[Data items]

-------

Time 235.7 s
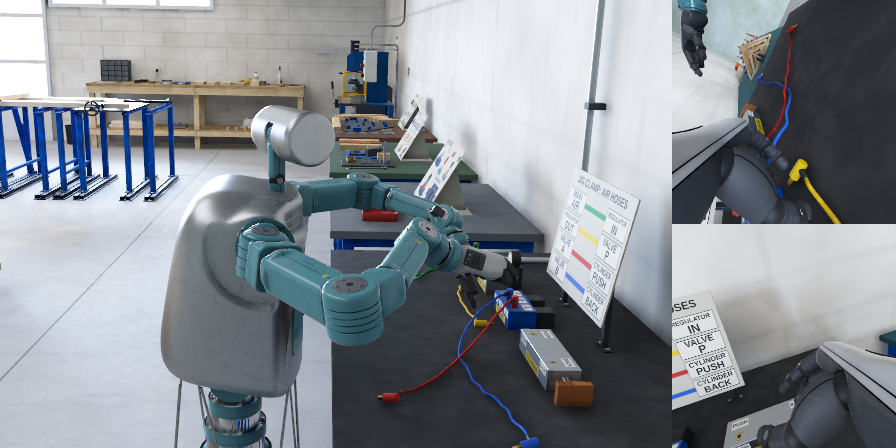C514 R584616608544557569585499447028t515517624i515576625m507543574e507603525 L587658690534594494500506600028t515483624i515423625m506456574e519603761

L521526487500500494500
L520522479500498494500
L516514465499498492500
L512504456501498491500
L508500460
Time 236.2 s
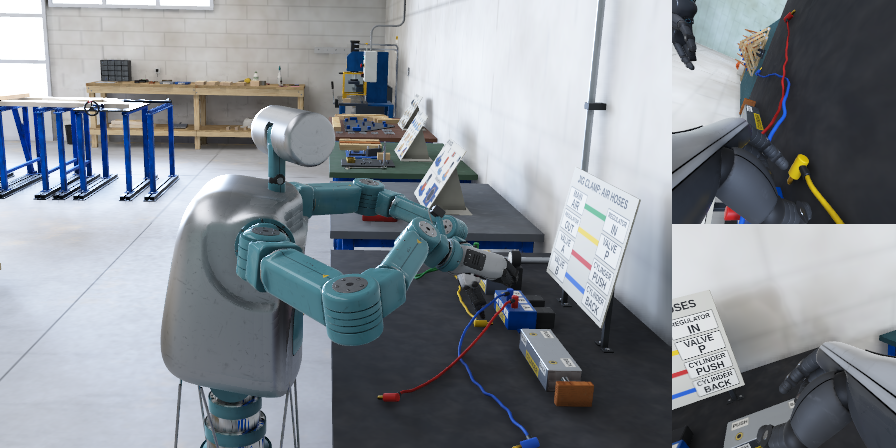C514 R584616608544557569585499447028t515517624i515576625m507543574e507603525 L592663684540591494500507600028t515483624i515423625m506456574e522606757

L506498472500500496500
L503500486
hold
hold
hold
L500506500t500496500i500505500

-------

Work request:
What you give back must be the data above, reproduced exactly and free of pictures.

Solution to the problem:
Time 235.7 s
C514 R584616608544557569585499447028t515517624i515576625m507543574e507603525 L587658690534594494500506600028t515483624i515423625m506456574e519603761

L521526487500500494500
L520522479500498494500
L516514465499498492500
L512504456501498491500
L508500460
Time 236.2 s
C514 R584616608544557569585499447028t515517624i515576625m507543574e507603525 L592663684540591494500507600028t515483624i515423625m506456574e522606757

L506498472500500496500
L503500486
hold
hold
hold
L500506500t500496500i500505500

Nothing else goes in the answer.